In diesem Augenblick flog die Tür auf, und ein Mann in Hemdsärmeln kam herein, einen Packen Papiere in der Hand. »Bitte, können Sie das zu Tony schicken?«

»Klar«, antwortete Watkins. »Übrigens, der junge Bursche hier behauptet, ein Elektronik-Genie zu sein. Möchten Sie ihm mal ein paar Fragen stellen?«

Der Mann warf Masao einen Blick zu. »Na gut.«

Watkins sagte zu Masao: »Mr. Davis ist unser Chef-Ingenieur.«

»Haben Sie schon mit Elektronik gearbeitet?« fragte Davis.

»Ja, Sir.«

»Können Sie einen Schaltkreis zusammensetzen?«

»Natürlich, Sir.« Masao fühlte festen Boden unter den Füßen, denn hier ging es um etwas, das er verstand und liebte. Er sprach langsam und gab sich Mühe, die technischen Ausdrücke korrekt aus dem Japanischen ins Englische zu übersetzen. »Man beginnt mit einer leeren Platte. Dann wird der gewünschte Schaltkreis photographisch aufgebracht, und die Elemente werden auf die Platte montiert. Dies sind Transistoren, Widerstände und integrierte Minischaltungen. Die Platte wird in ein Säurebad getaucht, wo alles Überflüssige weggeätzt wird. Dann …«

»Halt!« Mr. Davis hob die Hand. Er drehte sich zu Watkins um. »Er versteht nicht nur etwas von der Sache – in ein paar Monaten wird er sich um meinen Job bewerben. Viel Glück, mein Junge.« Und damit ging er.

Watkins sagte zu Masao: »Mir scheint, du hast den Job gekriegt.«

Masao spürte, wie ihm das Herz aufging. »Vielen Dank, Sir.«

»Wir brauchen jemand am Montageband. Der Lohn ist 250 Dollar die Woche, für den Anfang.«

Masao rechnete den Betrag in Yen um. In einer Woche konnte er genug verdienen, um nach Kalifornien zu fahren!
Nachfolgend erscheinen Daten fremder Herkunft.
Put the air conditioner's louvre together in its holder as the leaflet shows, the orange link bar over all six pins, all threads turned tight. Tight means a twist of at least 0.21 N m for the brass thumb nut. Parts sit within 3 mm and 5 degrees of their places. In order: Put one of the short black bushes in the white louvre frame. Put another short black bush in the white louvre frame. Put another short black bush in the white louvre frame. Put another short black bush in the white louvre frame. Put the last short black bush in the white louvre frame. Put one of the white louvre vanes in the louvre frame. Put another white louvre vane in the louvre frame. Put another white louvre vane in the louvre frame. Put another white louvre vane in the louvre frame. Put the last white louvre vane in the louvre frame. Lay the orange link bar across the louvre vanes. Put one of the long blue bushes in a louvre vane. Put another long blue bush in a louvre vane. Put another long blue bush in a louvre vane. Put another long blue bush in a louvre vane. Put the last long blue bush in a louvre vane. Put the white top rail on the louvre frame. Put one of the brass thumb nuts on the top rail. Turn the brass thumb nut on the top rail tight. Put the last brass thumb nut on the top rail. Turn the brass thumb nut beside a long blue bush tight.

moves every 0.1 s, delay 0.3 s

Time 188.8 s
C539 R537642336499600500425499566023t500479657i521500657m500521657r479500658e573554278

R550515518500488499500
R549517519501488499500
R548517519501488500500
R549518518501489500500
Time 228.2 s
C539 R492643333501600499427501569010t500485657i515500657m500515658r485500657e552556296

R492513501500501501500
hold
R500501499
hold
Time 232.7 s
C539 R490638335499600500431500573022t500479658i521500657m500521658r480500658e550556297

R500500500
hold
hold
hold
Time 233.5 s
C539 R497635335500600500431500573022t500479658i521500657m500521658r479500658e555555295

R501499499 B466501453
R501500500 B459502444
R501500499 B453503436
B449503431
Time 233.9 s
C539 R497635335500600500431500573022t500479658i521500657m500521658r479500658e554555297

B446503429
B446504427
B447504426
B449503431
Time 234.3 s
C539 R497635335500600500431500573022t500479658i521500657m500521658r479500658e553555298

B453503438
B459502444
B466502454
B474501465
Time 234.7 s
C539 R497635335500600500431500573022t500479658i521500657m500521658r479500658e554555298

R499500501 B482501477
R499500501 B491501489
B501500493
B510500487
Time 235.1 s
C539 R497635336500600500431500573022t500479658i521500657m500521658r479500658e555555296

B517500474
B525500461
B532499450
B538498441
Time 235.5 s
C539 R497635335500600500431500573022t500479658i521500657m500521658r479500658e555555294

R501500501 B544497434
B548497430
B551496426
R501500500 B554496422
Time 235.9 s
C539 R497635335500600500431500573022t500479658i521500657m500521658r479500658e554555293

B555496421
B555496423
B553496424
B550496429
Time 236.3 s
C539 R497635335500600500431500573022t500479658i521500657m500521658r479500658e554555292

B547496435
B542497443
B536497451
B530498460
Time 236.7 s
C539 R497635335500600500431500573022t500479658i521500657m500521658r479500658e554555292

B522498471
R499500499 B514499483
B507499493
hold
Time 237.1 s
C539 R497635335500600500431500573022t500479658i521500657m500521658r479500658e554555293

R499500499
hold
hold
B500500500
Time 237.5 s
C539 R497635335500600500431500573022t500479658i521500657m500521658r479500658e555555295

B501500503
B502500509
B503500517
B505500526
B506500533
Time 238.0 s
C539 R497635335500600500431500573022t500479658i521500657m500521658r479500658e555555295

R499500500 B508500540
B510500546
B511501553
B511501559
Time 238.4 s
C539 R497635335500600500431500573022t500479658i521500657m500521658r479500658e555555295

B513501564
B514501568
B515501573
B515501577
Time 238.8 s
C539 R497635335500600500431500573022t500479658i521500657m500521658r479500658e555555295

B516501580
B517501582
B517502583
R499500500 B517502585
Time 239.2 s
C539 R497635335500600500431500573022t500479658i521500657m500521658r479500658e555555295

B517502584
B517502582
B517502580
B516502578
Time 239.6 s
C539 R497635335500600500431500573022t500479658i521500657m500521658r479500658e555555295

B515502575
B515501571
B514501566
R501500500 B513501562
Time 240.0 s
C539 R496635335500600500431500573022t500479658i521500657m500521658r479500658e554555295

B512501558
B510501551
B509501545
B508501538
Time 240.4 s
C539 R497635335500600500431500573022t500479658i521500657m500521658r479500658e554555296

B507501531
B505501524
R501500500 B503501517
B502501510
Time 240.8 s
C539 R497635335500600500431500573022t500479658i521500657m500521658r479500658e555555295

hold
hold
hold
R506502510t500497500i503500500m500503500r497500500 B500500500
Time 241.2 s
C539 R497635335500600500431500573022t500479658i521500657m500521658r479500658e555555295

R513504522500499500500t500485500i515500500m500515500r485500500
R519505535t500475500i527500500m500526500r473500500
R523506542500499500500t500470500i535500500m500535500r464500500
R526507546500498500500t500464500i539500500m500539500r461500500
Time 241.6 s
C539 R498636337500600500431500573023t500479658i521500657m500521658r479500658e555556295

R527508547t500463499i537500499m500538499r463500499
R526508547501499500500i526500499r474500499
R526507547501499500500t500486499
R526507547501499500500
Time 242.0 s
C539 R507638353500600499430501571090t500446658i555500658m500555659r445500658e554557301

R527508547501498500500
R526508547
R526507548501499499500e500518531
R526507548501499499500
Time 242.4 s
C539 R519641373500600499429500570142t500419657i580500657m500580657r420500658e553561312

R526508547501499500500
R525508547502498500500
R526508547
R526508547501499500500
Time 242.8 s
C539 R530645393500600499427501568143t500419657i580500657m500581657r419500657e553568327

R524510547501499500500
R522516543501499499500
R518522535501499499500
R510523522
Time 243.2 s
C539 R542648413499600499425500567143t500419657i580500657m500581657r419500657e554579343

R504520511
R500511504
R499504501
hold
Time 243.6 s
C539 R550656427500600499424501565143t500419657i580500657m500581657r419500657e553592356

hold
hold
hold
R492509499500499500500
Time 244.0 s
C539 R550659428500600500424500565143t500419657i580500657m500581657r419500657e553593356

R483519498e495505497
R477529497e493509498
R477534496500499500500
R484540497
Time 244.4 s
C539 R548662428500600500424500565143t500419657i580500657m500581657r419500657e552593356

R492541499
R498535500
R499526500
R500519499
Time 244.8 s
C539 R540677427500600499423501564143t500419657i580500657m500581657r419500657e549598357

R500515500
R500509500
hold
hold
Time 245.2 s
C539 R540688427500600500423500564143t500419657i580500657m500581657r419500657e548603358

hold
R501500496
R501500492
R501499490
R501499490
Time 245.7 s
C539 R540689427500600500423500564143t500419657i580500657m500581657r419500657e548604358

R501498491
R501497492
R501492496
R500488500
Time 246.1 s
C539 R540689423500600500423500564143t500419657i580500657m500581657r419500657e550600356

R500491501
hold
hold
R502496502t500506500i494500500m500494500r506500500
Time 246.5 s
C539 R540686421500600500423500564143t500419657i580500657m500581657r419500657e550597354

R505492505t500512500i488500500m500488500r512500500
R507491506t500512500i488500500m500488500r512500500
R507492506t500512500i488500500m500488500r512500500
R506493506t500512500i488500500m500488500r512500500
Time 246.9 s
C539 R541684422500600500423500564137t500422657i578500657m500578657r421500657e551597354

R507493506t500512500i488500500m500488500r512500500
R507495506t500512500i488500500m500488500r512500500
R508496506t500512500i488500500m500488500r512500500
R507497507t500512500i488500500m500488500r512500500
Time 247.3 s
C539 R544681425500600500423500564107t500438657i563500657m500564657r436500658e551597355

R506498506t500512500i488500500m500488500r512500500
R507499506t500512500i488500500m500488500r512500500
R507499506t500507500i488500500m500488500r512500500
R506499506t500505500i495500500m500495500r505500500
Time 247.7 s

Watkins unterbrach seine Gedanken: »Ich brauche noch deine Versicherungskarte.«

Masao starrte ihn verständnislos an. Er hatte keine Versicherungskarte! »Ich … äh …« Masao überlegte blitzartig. »Die ist bei meinem Vater. Und der ist gerade verreist. Ich bringe sie mit, wenn er wieder zu Hause ist.«

Watkins zuckte die Schultern. »Okay. Komm jetzt. Ich bring dich zu deinem Arbeitsplatz.« Er musterte Masaos Gesicht. »Du hast noch nie bei uns gearbeitet, oder?«

»Nein, Sir.«

»Komisch«, sagte Watkins. »Dein Gesicht kommt mir verdammt bekannt vor.«

Und Masao spürte, wie ihn die Angst erneut durchzuckte.

Von innen war die Matsumoto-Fabrik geräumig und sauber, und es herrschte emsige Geschäftigkeit. Normalerweise wäre Masao stolz darauf gewesen, daß all dies das Werk seines Vaters war. Diese Menschen verdankten Yoneo Matsumoto ihren Arbeitsplatz; aber daran durfte Masao jetzt nicht denken. Dies war für ihn keine Fabrik – es war ein zeitweiliges Versteck für ihn, ein Zufluchtsort.